夜深人靜的時候,盧象升也曾經有過不解,有過怨言。這些怨言,當然不是針對崇禎皇帝,而是針對其他的朝廷同僚。他覺得自己乾得很辛苦,很吃力,偏偏自己的諸多同僚,還在後面扯自己的後腿。要說盧象升對朝廷沒有任何的不滿,那是絕對不可能的。
甚至,盧象升對福王和襄王都有不滿。因爲,他們霸佔了大量的田地,讓太多的人成了流民,成了流寇的主要兵力來源。他還對當地的很多官員和大戶人家不滿,因爲他們家裡的糧倉都堆滿了,有些糧食都腐爛了,就是捨不得拿出來救濟災民,結果造就了源源不斷的賊匪。

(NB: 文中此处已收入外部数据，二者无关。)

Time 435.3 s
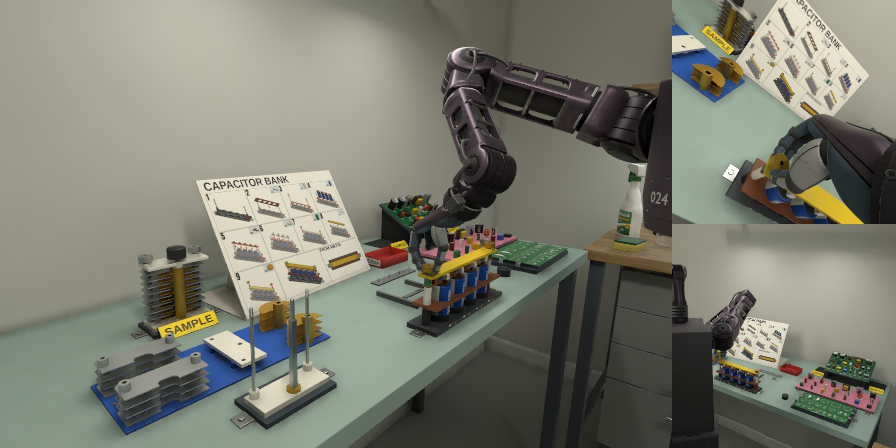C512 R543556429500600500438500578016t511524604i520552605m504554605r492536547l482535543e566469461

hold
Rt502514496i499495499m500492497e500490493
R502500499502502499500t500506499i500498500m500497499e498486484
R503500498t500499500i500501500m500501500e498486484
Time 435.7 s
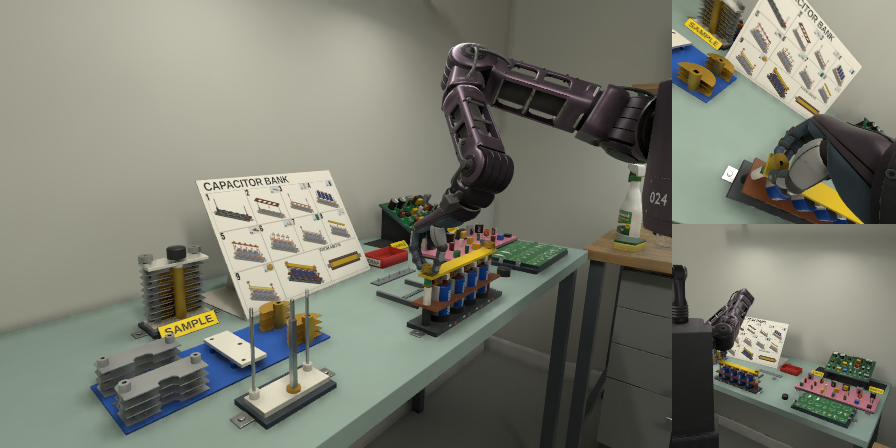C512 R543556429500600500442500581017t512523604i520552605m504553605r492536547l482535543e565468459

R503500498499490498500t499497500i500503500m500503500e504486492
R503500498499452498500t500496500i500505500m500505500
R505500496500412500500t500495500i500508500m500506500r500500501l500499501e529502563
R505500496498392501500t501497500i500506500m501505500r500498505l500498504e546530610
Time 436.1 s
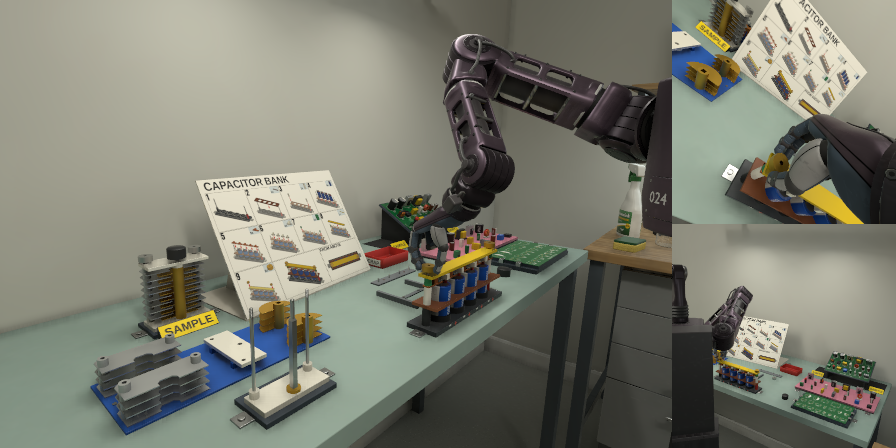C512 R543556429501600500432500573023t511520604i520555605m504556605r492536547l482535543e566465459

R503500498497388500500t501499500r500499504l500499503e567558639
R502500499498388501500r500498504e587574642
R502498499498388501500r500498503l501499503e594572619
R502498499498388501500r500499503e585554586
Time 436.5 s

每次流寇殺了又反,殺了又反,永遠都殺不盡,甚至是越殺越多,盧象升就深深的感覺到,依靠武力,是不可能解決流寇的問題的。所以,他纔會向朝廷提出《靖寇綏民八則》,提出要將綏民和靖寇並重的理論,希望朝廷在要求他和洪承疇拼命剿賊的同時,採取實際有效的措施,減少難民產生的速度和數量,剷除流寇產生的土壤。
但是,奏疏上去以後,就好像是石沉大海,再也沒有反應了。相反的,倒是責怪他們剿賊不力的斥責,不斷的到來。朝廷的意思,顯然是很明確的,只是要他負責殺人,其他的都不要管。甚至,有人曾經當面暗示過他,你到底是爲朝廷說話,還是爲流寇說話,屁股千萬不要坐錯了位置。

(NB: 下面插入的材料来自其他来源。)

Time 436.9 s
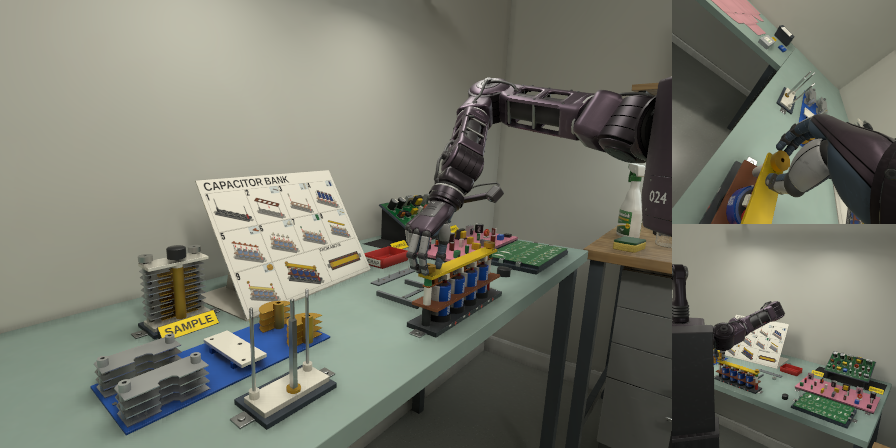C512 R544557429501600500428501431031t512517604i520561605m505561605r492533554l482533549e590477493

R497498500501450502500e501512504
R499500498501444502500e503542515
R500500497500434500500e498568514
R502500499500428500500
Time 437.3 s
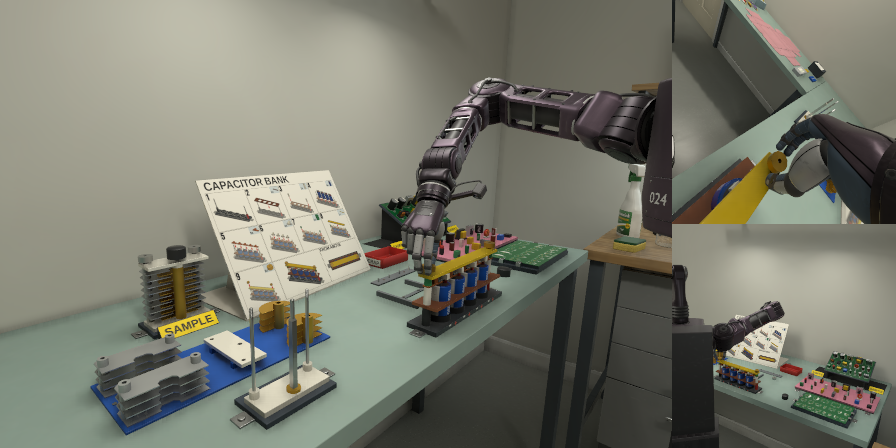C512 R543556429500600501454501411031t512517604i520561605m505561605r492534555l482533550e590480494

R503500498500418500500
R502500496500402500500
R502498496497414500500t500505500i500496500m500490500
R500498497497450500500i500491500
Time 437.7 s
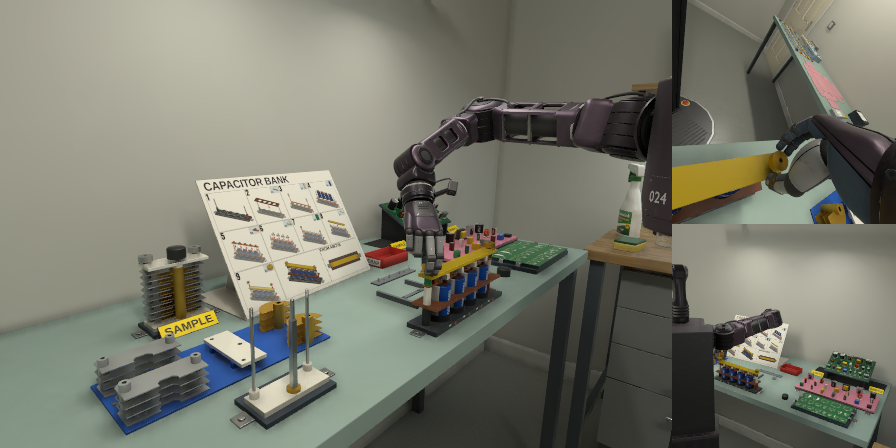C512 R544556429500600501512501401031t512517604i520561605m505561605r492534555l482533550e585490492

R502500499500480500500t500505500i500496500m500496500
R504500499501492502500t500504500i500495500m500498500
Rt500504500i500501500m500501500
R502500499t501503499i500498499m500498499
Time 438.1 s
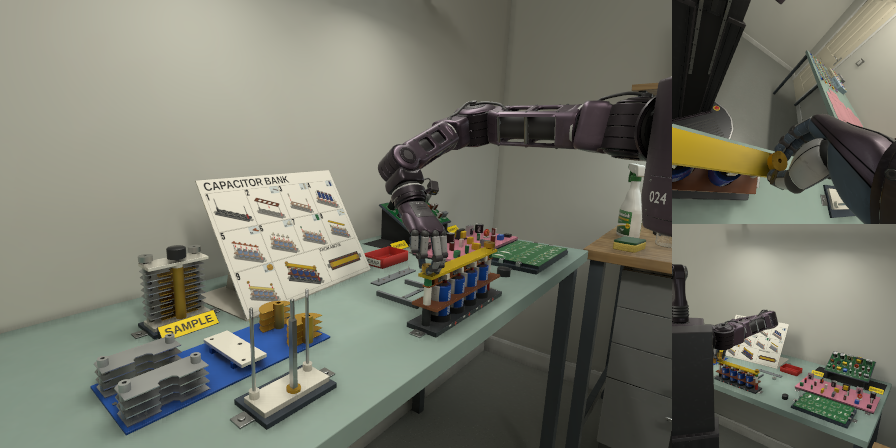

然而,這樣的單一的剿殺策略,又怎麼可能取得勝利?盧象升自己都對剿賊的未來勝利前景,產生了深深的憂慮。儘管他的這些憂慮,從來沒有表現出來,身邊的人都不知道。後來的大量事實證明,他在殺死一個賊寇的同時,至少又有三個賊寇出現,另外還有五個流民可能會變成賊寇。
沒辦法,爲了儘快剿滅流寇,他不得不在沒有得到朝廷批准的情況下,動用自己的權力,在管轄範圍內,清理土地,開墾土地,然後招募流民耕種,將他們安頓下來,防止他們成爲新的流寇。一些抓到的罪行較輕的流寇,也被盧象升釋放出來,投入到農業生產裡面去。

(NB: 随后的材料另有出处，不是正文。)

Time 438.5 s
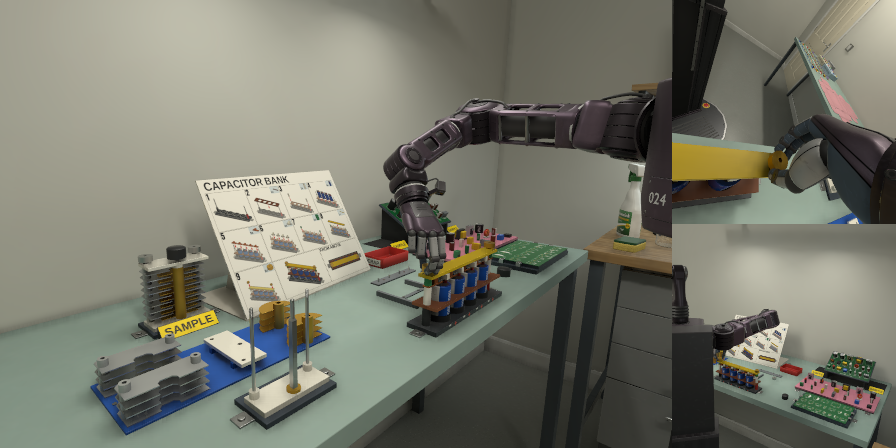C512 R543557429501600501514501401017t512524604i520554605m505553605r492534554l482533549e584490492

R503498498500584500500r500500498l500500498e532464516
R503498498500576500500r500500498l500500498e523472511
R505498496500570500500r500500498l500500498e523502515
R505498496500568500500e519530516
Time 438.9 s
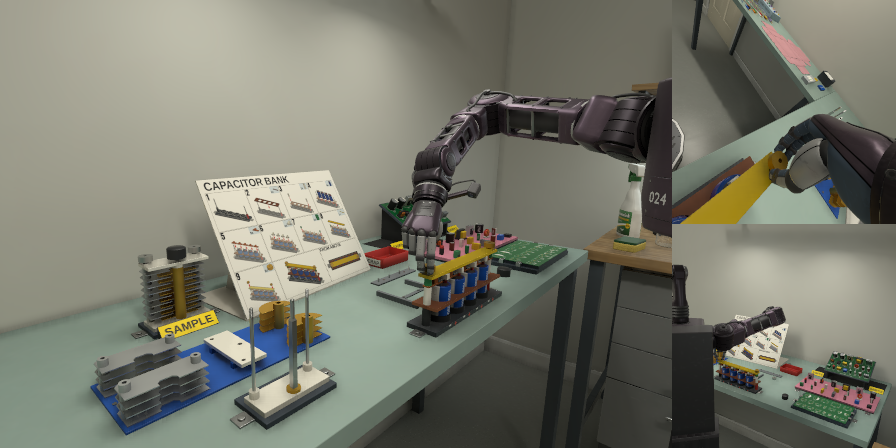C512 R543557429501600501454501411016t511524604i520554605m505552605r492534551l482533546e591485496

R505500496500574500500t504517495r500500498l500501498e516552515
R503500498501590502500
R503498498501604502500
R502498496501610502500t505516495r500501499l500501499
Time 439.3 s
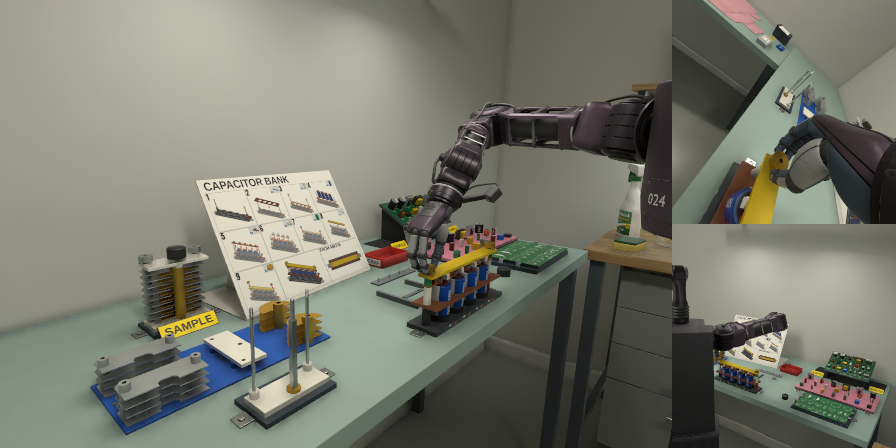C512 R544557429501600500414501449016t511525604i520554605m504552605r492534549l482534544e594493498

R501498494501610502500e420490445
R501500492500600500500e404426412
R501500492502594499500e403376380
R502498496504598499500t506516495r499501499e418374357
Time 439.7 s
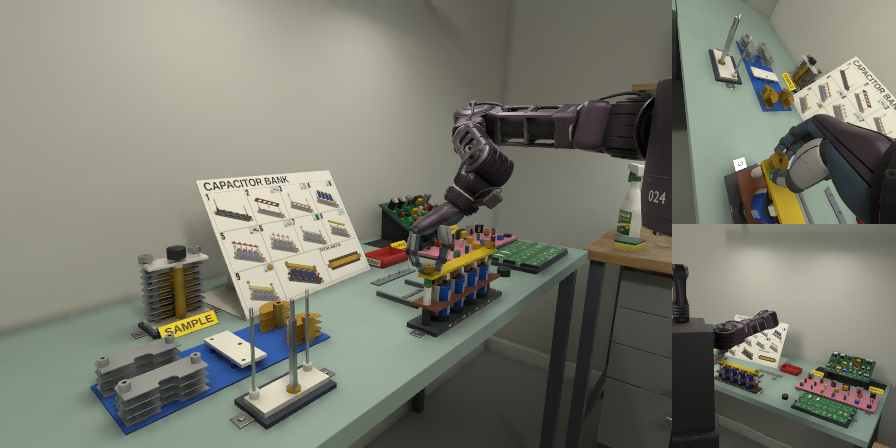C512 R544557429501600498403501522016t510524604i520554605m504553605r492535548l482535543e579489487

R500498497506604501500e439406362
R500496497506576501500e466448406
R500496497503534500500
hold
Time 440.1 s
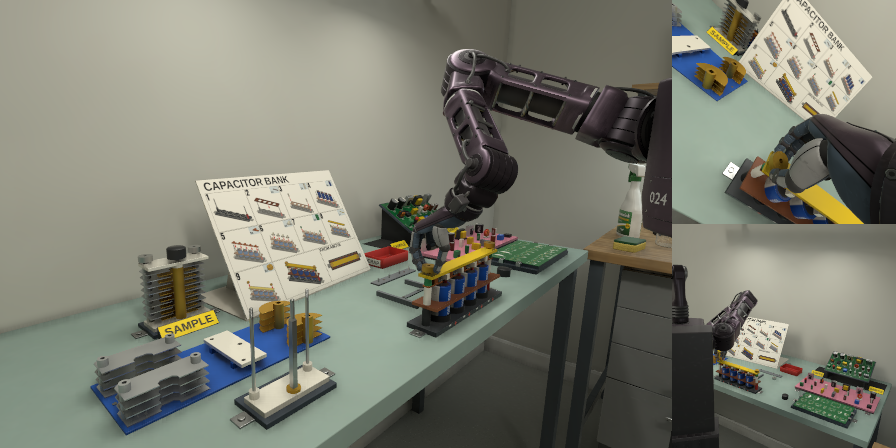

張準的這番話,正好擊中盧象升內心某個敏感的神經。一直以來,盧象升都很擔心,自己的動作,可能會得不到朝廷的支持,甚至,有可能成爲別人攻訐自己的藉口。儘管自己的出發點是好的,策略也是正確的,然而,卻有可能被人誤解,從而產生其他的想法。
因爲這些敏感的心理,當張準的話題引誘到一定的程度,他果然不由自主的說出了一些對朝廷不滿的言語。這不免讓盧象升暗自責備自己,懷疑自己,難道,自己對朝廷,真的是不夠忠誠?
張準和盧象升會面的第一要務,就是要打擊盧象升對朝廷的忠誠,不知不覺間讓盧象升對朝廷產生不滿。看到自己之前的話,產生了一定的效果,張準馬上話鋒一轉,漫不經意的說道:“盧象升,你以爲,崇禎皇帝不知道你腹誹的事情?”
盧象升頓時驚悚莫名,下意識的看了張準一眼。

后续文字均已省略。